Scaling up to training sets of 100 million images and more

DECIMER began its life as the doctoral research project of Dr. Rajan, who is now undertaking postdoctoral research as part of the Steinbeck Group team. He began his research in 2017, and by 2019 it had become clear that the project required more computational power for the next phase of development. "At a certain point, we needed to scale up to use training set sizes of 100 million images or more," says Dr. Rajan. "Even having invested in specialized GPUs, it would have taken half a year or longer to complete the project using only GPUs."

The department was already working with resources on Google Cloud, and appreciated the intuitive nature of the tools. "We were using Google Cloud for regular research computations, as I found the console very straightforward to work with," says Prof.

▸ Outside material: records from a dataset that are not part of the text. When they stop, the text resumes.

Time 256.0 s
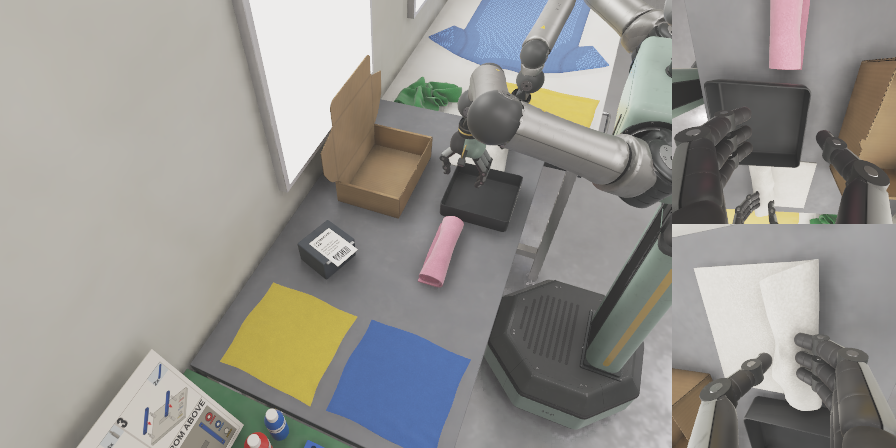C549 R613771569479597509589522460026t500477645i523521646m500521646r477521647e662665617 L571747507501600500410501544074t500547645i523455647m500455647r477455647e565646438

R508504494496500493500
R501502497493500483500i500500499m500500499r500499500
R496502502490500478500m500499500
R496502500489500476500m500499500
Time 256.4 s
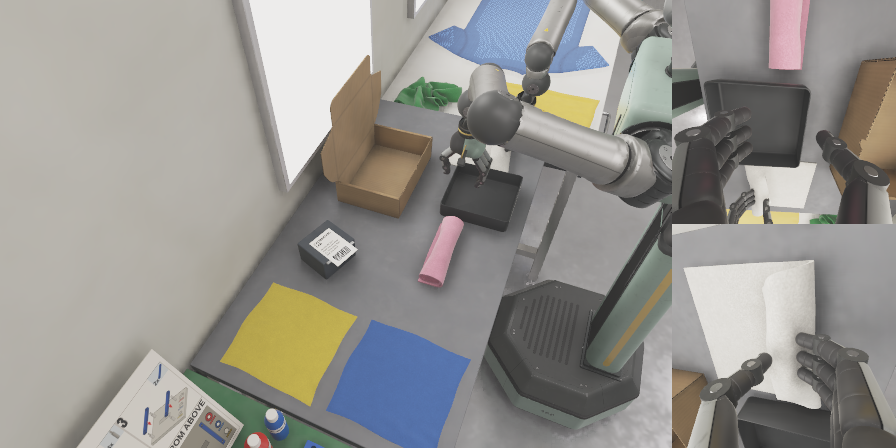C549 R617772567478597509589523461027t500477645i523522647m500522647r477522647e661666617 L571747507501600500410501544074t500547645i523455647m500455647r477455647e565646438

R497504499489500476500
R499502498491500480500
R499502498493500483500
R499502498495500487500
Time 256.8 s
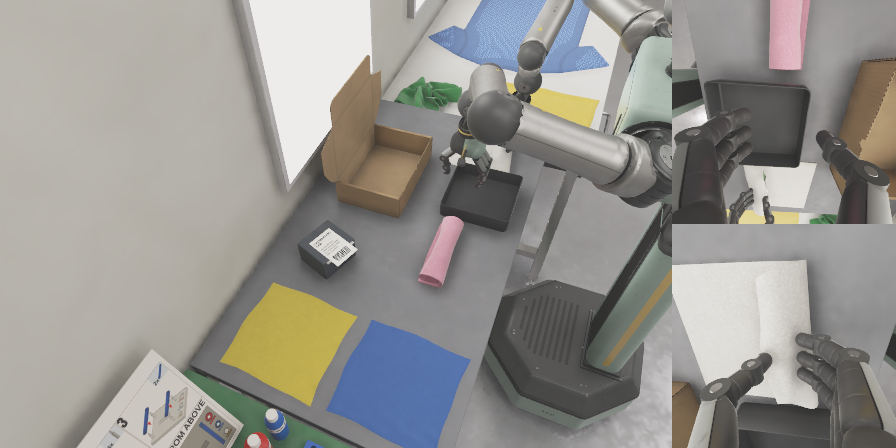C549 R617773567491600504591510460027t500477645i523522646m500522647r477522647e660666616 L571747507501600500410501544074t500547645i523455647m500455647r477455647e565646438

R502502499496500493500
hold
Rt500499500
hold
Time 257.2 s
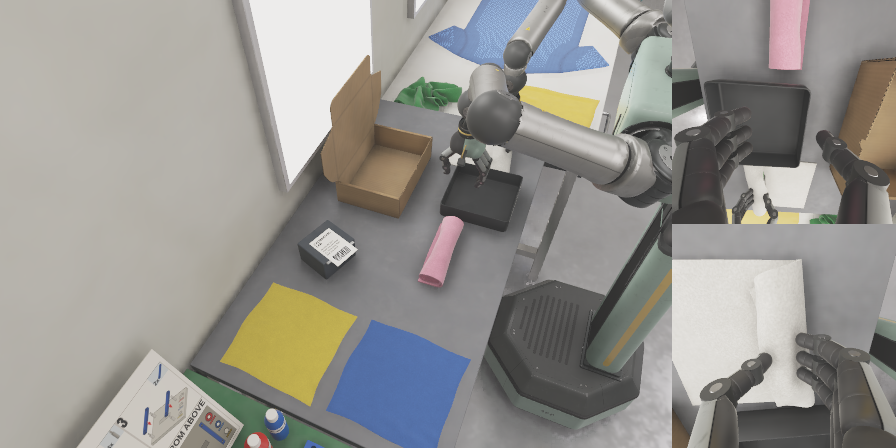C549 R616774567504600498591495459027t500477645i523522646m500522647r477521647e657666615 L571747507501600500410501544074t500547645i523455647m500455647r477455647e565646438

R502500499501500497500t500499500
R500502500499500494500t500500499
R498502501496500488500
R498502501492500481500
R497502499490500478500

Steinbeck. Having evaluated the viability of running the project using other cloud providers, the team decided that Google Cloud offered the best resources and availability, as well as the greatest cost-efficiency.

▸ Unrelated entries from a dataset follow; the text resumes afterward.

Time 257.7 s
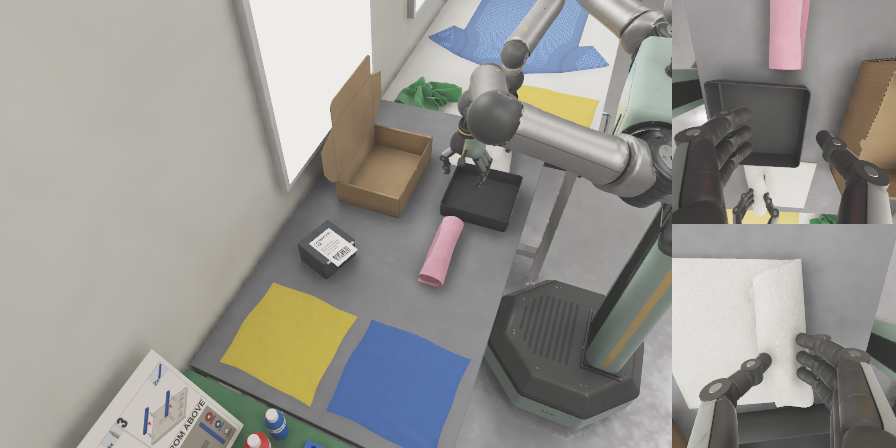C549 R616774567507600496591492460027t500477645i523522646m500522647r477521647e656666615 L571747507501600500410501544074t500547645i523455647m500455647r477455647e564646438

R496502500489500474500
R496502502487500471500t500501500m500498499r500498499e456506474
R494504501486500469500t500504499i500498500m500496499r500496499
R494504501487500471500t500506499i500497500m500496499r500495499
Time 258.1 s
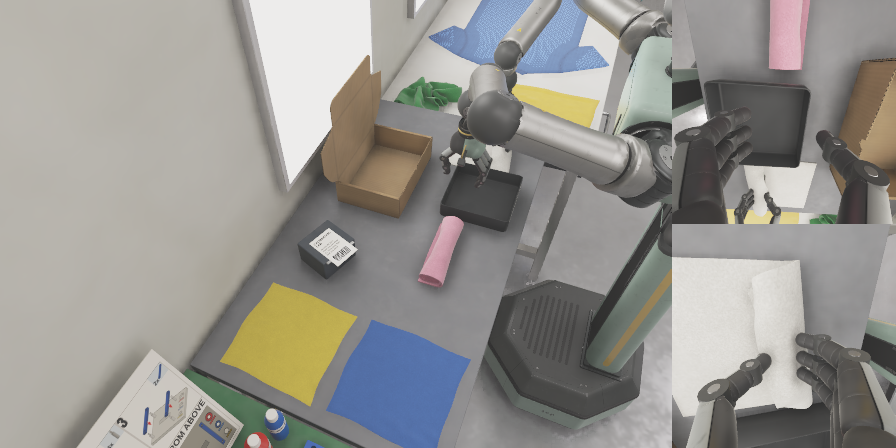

Reducing training times from months to days

Between late 2019 and mid-2020, the team moved all its scripts and codes over to TPUs on Google Cloud, with support from the Google Cloud team. "At the time, TPUs were still in Beta stage, so it was great to have support from the experts," recalls Dr. Rajan. Since then, the team has switched to more and more high-performance TPUs as they have become available.

Initially, Dr. Rajan had been training using 15 million images on a single GPU. Switching to TPU types v3-32 enabled him to train the models 16 times faster, meaning a model that previously would have taken several months to train could be trained in one or two days. He has now trained a model using 400 million images in two months, which would previously have taken more than a year.

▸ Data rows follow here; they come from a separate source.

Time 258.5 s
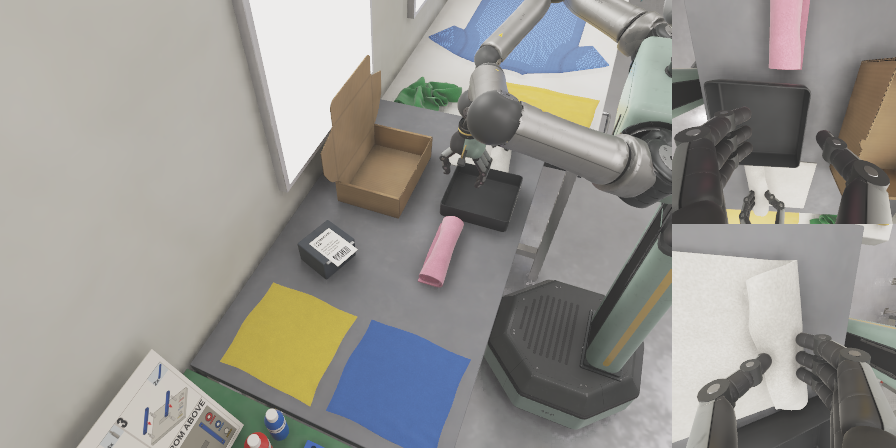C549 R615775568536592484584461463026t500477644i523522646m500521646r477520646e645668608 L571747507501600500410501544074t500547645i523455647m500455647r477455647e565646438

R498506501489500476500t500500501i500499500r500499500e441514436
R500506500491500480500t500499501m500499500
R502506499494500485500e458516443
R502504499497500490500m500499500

Being able to feed the models with hundreds of millions of images has led to improved accuracy, meaning the DECIMER segmentation tool is now able to recognise and segment chemical structure depictions within printed literature with more than 90% accuracy, while the DECIMER image transformer is up to 96% accurate.

"The ability to employ extremely large data training volumes revolutionized what we were able to achieve," says Prof. Achim Zielesny, Professor of Chemistry, Chemoinformatics and Bioinformatics at the Westphalian University of Applied Sciences in Recklinghausen, Germany. "Thanks to TPUs and Dr Rajan's hard work, we are perhaps five years ahead of where we expected to be with the project."

Delivering tools that can help scientists find new drug candidates

The tools provided by the Steinbeck group are enabling scientists to work with chemical structures in new and innovative ways, such as identifying existing structures based on hand-drawn molecules. The information gained from these tools can also be fed into open access databases such as COCONUT, another one of the group's projects, which is one of the biggest annotated databases of natural products available free of charge. Taken altogether, the goal is to transform Chemical Information Management for the benefit of all.

"Working with Google Cloud enables us to work right at the cutting-edge, with early access to new tools and project support through free access to clusters of TPU devices," says Prof. Zielesny. "The plan now is to explore new areas of science where equally large datasets can open up new opportunities."